Google Cloud Postmortem: Quota Bug Triggered Global Outage, Hitting Cloudflare & Discord for 3 Hours

Last week, the global internet landscape experienced a wave of instability—services like Cloudflare, Spotify, Discord, Snapchat, Twitch, and many others began to falter en masse. At the heart of the disruption lay Google Cloud’s infrastructure: on June 13, clients across the world were abruptly cut off from their rented cloud resources for nearly three hours. The incident drew significant attention not only for its scale but also for the cascading nature of its impact—originating within Google and rippling outward to dependent services.

Google has now released an official technical postmortem. As with several major outages in recent years, the root cause was not a malicious intrusion or external cyberattack, but rather a flaw in the system’s quota management code. The failure was particularly insidious: it formed a self-reinforcing loop, the effects of which reverberated through multiple layers of infrastructure, including communications and monitoring systems.

It all began with what seemed like a minor update. On May 29, the Service Control component—a critical module that enforces quota and API policy compliance within Google Cloud—was enhanced with logic to support additional resource controls. This component plays a pivotal role in the platform’s architecture, processing requests via distributed regional instances and ensuring adherence to quotas, authorization, and access policies.

The update followed Google’s standard staged rollout across regions, and at first glance, all appeared to function smoothly. However, there was a subtle caveat: the altered code would only activate under very specific conditions—namely, the introduction of a new policy containing a particular data structure. During testing, such a policy had not been deployed. As a result, the flawed segment remained dormant—hidden in plain sight—awaiting a trigger.

That trigger came on June 12, when a policy was updated with fields containing empty values. This activated the previously untouched execution path. The new code attempted to access non-existent data, resulting in a null pointer error. The Service Control binary crashed instantly and entered a reboot loop. The issue replicated simultaneously across all regions, as each read the same policies and executed the same chain of operations.

Google confirmed that the new code was not safeguarded by a feature flag—a mechanism designed to disable untested behavior quickly before widespread rollout. Had such a flag been implemented, engineers could have identified and quarantined the problem instantaneously. But in this case, no such safety mechanism existed. Moreover, the absence of proper error handling rendered the failure irrecoverable without manual intervention.

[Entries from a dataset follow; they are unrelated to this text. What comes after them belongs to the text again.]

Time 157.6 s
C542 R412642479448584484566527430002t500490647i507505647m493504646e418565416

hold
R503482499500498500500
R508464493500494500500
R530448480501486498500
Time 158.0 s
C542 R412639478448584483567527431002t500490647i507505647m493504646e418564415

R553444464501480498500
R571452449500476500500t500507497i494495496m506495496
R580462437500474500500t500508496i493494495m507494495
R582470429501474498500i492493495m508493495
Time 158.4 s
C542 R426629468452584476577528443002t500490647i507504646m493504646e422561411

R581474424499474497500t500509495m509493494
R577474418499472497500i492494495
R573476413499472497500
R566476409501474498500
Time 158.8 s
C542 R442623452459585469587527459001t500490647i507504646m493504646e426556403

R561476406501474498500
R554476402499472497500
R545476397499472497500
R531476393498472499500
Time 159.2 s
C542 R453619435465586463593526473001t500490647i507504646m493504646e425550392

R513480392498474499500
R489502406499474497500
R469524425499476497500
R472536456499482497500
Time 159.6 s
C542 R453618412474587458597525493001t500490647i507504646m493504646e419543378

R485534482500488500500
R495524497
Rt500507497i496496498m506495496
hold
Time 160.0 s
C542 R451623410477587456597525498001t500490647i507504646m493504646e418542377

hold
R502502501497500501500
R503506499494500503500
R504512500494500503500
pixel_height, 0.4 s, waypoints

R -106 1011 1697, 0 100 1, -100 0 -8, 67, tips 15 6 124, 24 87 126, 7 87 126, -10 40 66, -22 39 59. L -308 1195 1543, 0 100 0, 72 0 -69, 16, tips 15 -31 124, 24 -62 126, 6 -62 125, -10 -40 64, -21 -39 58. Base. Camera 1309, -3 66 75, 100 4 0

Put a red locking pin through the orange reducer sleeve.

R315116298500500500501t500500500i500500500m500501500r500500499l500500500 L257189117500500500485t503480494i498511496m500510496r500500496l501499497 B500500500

Google’s Site Reliability Engineering (SRE) team responded swiftly: the incident was detected within two minutes, the root cause identified within ten, and recovery efforts began just forty minutes later. However, the complexity only grew from there. In major regions like us-central1, restarting Service Control overwhelmed the surrounding infrastructure. A mechanism built for orderly, routine operation buckled under the avalanche of simultaneous retries—a “herd effect” where identical processes flood shared dependencies all at once.

Because Service Control is a distributed system, the overload in major zones propagated downstream, complicating the recovery effort. In some regions, restoration took nearly three hours. Simultaneously, Google products dependent on Service Control—Gmail, Drive, Meet, Calendar, Voice—began to falter one by one. Meanwhile, Cloudflare customers, whose Workers KV relies on Google Cloud, experienced up to a 90% request failure rate.

Though most systems were back online by the evening of June 13, the aftermath continues to unfold. Google has pledged not only to prevent recurrence but to implement structural reforms in how infrastructure code is developed and deployed. Notably, the company aims to enhance both automated and manual communication with customers—ensuring that news of critical failures reaches them faster and with greater clarity.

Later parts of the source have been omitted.